Queuing Networks for the Optimization of Cell Factories

View all posters

Haseong Kim, Haseong Kim, Bong Hyun Sung, Daehee Lee, Jien Lee, and Seung-Goo Lee

Korea Research Institute of Bioscience and Biotechnology, South Korea

The development of synthetic biology enables genetically modified microbes to produce useful biochemicals especially for the cost-effective and sustainable green chemistry. Currently one of the essential tasks of the cell factory research is to optimize the bioprocess of the target chemicals for maximizing the production efficiency. To this end, we have applied the G-network which is a type of queuing networks that have had a broad range of applications ranging from the evaluation of production efficiency in a factory to the performance analysis of computer systems and network routing. Although molecule based modeling is limited by the nature the queuing system (e.g. merging and spiriting of a molecule), we show that a latent molecule containing the expression information of related chemical species successfully describes the chemical reaction processes by modeling the flows of the latent molecule. As an example, a genetic circuit consisting of two AND gates, one Input and one GFP output is modeled along with the single cell based GFP fluorescence level from a high-throughput flow cytometry technique.
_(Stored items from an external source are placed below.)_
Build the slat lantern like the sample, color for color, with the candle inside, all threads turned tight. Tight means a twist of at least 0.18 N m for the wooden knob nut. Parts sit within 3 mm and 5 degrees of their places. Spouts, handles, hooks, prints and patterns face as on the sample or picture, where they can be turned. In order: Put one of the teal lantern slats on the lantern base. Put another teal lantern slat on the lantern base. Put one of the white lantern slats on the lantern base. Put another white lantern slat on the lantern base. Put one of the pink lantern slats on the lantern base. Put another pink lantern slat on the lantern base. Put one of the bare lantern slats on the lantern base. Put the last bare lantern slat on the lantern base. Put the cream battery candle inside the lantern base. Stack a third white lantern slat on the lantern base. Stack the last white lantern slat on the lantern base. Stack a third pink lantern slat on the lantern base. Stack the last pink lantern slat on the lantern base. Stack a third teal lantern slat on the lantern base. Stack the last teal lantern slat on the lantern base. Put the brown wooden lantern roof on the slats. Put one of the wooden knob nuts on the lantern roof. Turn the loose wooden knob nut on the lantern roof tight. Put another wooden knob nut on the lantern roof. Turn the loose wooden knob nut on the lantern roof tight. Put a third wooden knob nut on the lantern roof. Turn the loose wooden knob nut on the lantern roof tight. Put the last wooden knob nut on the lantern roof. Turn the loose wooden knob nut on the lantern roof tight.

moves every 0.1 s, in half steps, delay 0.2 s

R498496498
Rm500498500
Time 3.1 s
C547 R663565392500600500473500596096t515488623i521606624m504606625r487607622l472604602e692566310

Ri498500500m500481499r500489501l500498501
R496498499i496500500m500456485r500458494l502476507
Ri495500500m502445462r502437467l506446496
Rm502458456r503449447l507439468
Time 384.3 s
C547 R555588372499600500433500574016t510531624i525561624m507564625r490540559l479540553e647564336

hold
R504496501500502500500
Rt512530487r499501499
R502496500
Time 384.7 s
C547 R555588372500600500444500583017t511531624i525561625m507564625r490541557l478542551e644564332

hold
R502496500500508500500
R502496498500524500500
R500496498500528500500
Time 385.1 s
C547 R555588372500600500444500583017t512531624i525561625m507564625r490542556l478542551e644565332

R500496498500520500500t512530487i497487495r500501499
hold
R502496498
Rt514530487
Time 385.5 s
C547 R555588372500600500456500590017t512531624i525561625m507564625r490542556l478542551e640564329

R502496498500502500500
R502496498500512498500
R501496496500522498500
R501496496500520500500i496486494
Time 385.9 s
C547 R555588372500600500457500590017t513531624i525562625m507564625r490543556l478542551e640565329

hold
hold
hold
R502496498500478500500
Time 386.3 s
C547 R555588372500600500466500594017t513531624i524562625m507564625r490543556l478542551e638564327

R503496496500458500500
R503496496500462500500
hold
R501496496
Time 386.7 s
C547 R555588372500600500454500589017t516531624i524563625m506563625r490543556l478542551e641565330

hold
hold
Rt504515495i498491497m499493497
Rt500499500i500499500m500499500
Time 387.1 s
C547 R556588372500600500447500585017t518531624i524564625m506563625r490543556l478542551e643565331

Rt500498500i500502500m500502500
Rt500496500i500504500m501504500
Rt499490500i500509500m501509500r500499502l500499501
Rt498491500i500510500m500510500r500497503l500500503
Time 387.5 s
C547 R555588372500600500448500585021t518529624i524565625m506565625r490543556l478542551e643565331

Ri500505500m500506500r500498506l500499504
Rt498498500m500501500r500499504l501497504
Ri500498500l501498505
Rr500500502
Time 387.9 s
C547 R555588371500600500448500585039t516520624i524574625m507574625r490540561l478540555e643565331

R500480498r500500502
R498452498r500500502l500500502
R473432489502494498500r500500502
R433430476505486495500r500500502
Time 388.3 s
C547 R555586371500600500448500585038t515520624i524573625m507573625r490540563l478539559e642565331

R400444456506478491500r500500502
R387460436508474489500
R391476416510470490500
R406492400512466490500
Thanks to the analytical steady-state solution of the G-networks, we can evaluate the circuit performance and its dynamics without time demanding computational simulations. Although the G-network approach still has limitations for describing a non-steady-state system such as oscillatory expressions, it will be beneficial for optimizing the complex cell factory involving tens of hundreds of molecules by detecting bottle necks in a target chemical production pathway.